As the storm peaked, mountains themselves began to remember. Not only the battles won, but the scars.

Ravines carved by long-gone floods reopened. Cliffs previously healed by time split again under pressure. Ancient riverbeds rose, rivers changed course. Valleys collapsed into sinkholes. Forests uprooted, swallowed by mud.

The lands remembered every wound ever given — war, flood, logging, cutting, neglect.

And now they bled again.

Sierra Madre's mighty ridges fractured; entire slopes slid into valleys, burying forests and villages alike. Steam rose as wet earth met drowning sun, giving off the scent of sorrow and decay.

Cordillera's peaks lost whole spines; stone monuments crumbled like sand under relentless pressure. Waterfalls roared downward, dragging boulders, trees, cottages — the detritus of human life — into whirlpools of death.

Caraballo's rivers swelled beyond bounds; old springs burst, drowning lowland farms; new swamp-lands formed where villages once stood.

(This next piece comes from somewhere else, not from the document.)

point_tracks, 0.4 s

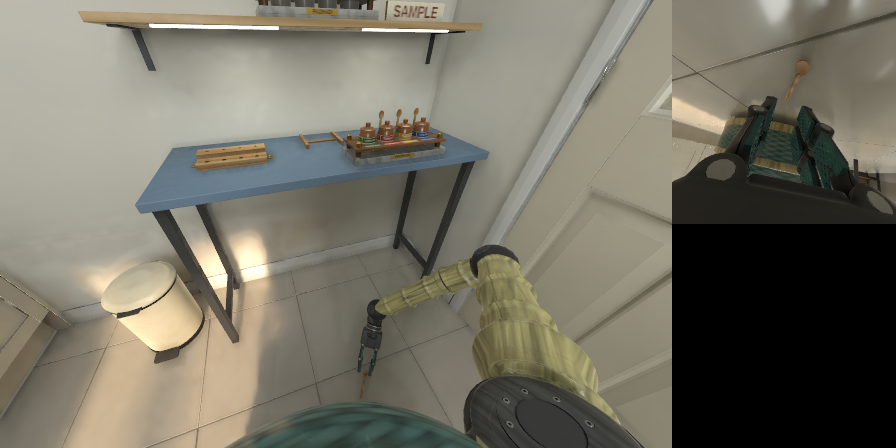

The guardians themselves felt every fracture, every drop of lost forest, every shattered rock: pain not of flesh, but of memory — memory of every time humankind forgot to love the land.

Sierra Madre sobbed, her voice like thunder turned to mourning.

Cordillera's roar turned to rumble, cracked with grief.

Caraballo's healing light faded; his hands trembled; his roots wept sap.